The source of the disruption was no secret. In 2016, e-commerce accounted for a whopping $1.9 trillion in retail transactions, said Stephens. In the first hour of Singles Day alone, China's Alibaba did $8.6 billion in online sales, he continued. And if that didn't register with a fashion industry that has been slow to embrace e-commerce, Amazon is set to become the number one seller of apparel in the US by the end of 2017, Stephens added. "This is the end of the beginning of e-commerce," he said.
E-commerce is being reshaped by everything from subscription models to conversational commerce to 3D printing, noted Stephens. But what of physical stores?
As the world becomes more and more virtual, people increasingly crave physical experiences. As a result, the store won’t die, said Stephens. But in order to survive, they must change. “Media is becoming the store,” he said, pointing to the rise of online product experiences. “As a result stores must become media… stores are the most powerful, measurable, manageable form of media that a brand has at disposal.”
"Stores can't be just about distributing products," he explained. "They need to be about distributing experiences — less stores, more stories," he continued, citing successful examples from Sonos, Bandier, Apple, Nordstrom and Sneakerboy.

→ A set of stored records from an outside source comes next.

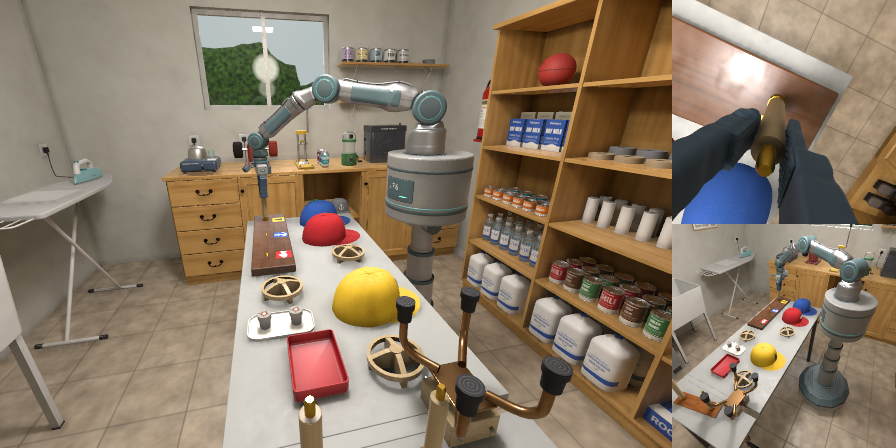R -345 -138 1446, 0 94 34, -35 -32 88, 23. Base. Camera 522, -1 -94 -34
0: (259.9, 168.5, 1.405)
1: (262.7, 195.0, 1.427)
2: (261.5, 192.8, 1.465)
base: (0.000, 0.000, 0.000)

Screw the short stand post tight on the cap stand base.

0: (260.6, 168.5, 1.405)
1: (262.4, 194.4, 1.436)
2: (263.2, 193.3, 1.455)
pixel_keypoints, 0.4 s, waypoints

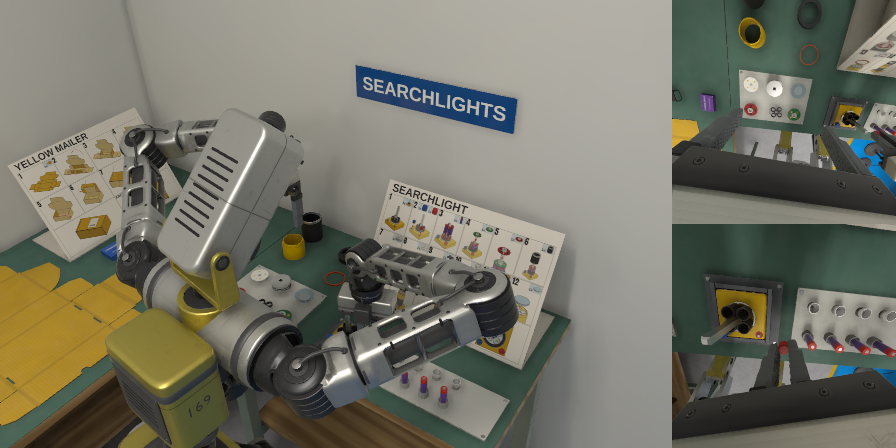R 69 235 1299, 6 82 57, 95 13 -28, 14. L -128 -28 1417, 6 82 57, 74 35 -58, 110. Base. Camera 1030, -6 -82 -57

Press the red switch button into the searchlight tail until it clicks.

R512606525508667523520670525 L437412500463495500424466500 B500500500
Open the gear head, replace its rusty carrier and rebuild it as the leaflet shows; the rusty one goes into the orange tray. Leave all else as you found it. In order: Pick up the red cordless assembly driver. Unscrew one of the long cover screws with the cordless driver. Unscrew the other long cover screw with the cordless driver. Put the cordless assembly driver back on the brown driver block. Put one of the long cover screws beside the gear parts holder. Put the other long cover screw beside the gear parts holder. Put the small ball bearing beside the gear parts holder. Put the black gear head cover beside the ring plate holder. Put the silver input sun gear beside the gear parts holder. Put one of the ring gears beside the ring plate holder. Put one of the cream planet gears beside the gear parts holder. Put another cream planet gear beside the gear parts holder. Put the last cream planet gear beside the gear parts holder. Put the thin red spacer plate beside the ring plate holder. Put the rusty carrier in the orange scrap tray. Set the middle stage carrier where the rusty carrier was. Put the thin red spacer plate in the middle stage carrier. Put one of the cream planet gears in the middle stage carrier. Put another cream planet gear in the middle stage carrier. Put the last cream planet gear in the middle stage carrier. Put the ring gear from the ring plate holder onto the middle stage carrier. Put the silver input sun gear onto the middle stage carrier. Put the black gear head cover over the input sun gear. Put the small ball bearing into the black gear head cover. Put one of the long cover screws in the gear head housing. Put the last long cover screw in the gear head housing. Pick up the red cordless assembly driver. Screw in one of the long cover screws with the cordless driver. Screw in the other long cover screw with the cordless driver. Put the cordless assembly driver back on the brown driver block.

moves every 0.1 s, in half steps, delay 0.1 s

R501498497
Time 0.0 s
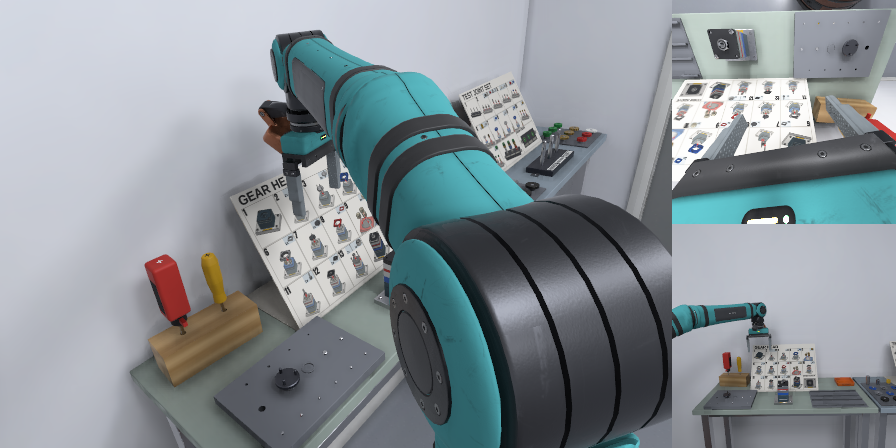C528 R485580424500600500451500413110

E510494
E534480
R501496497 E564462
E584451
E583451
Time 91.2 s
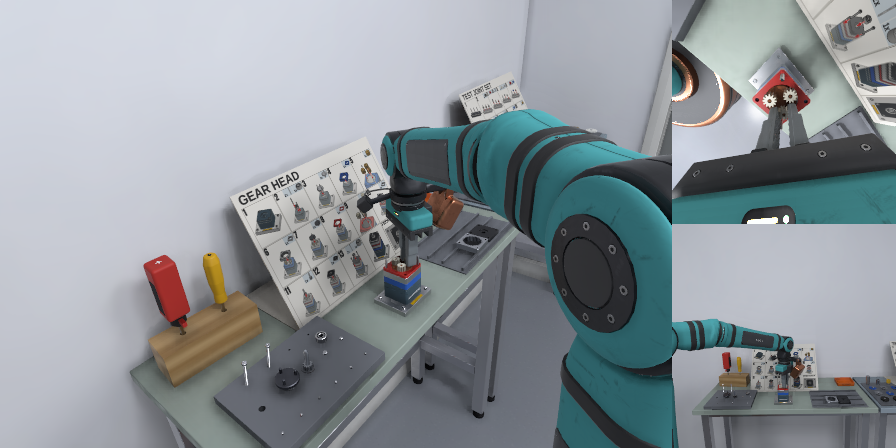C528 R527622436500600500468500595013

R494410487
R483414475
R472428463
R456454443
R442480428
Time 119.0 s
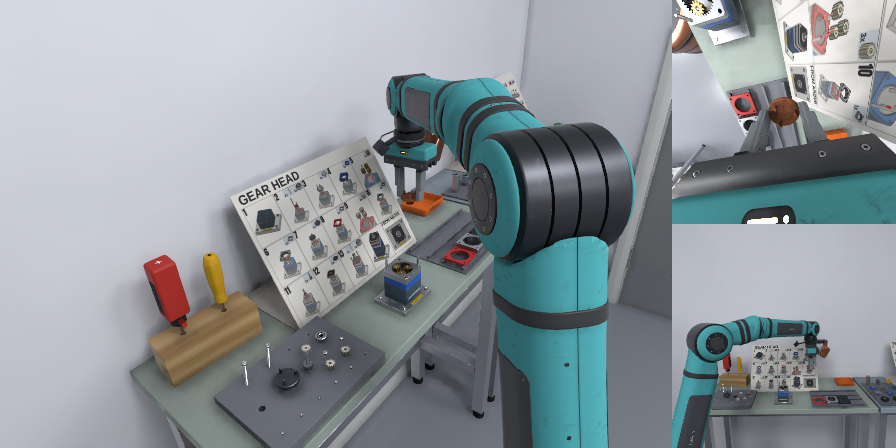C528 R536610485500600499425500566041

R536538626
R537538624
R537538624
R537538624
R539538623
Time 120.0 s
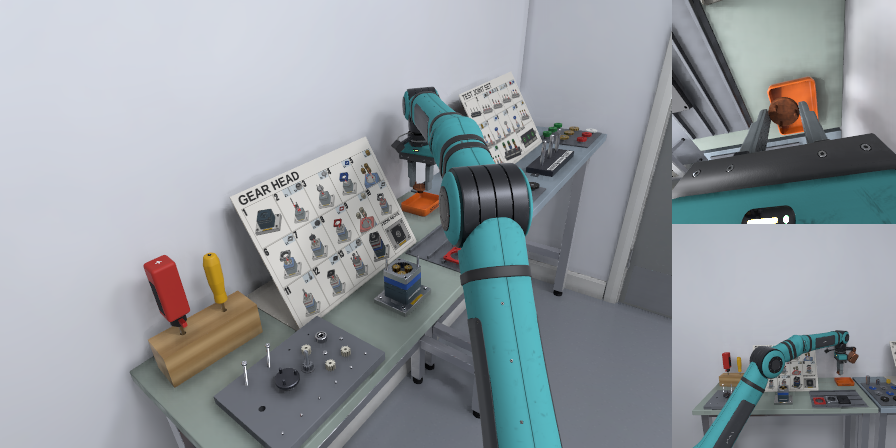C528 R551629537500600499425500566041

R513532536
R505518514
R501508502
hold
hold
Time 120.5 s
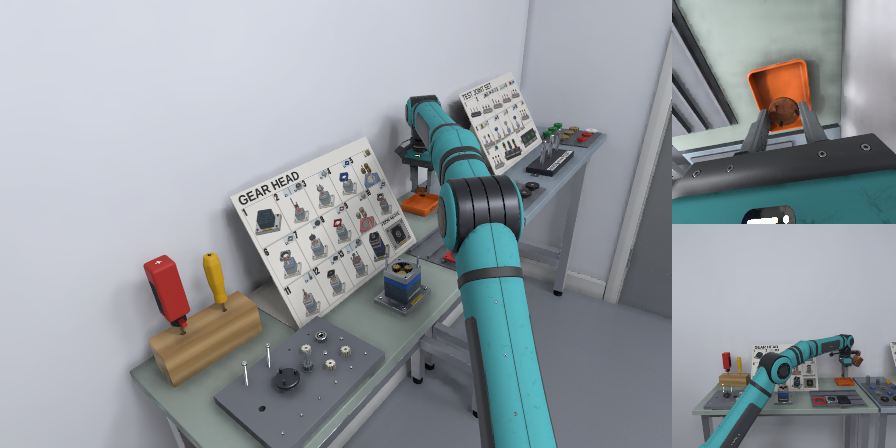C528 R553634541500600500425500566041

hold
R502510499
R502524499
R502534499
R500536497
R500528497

That means putting less emphasis on shopping and more emphasis on entertainment, hospitality and community.
“Experiences with friends are what plays well on Instagram — more than products,” noted Stephens. “Why can’t communal experiences and shopping come together?” he continued, suggesting a new formula for retail: community plus a great physical environment plus great products.
He ended with an amusing analogy, showing a slide of a basic London bus stop. “This is retail for the last hundred years — functional,” he said, before flashing up a slide of a new model bus stop in Montréal, featuring playground-style swings. Infinitely more experiential, communal and fun — what retail must become to survive.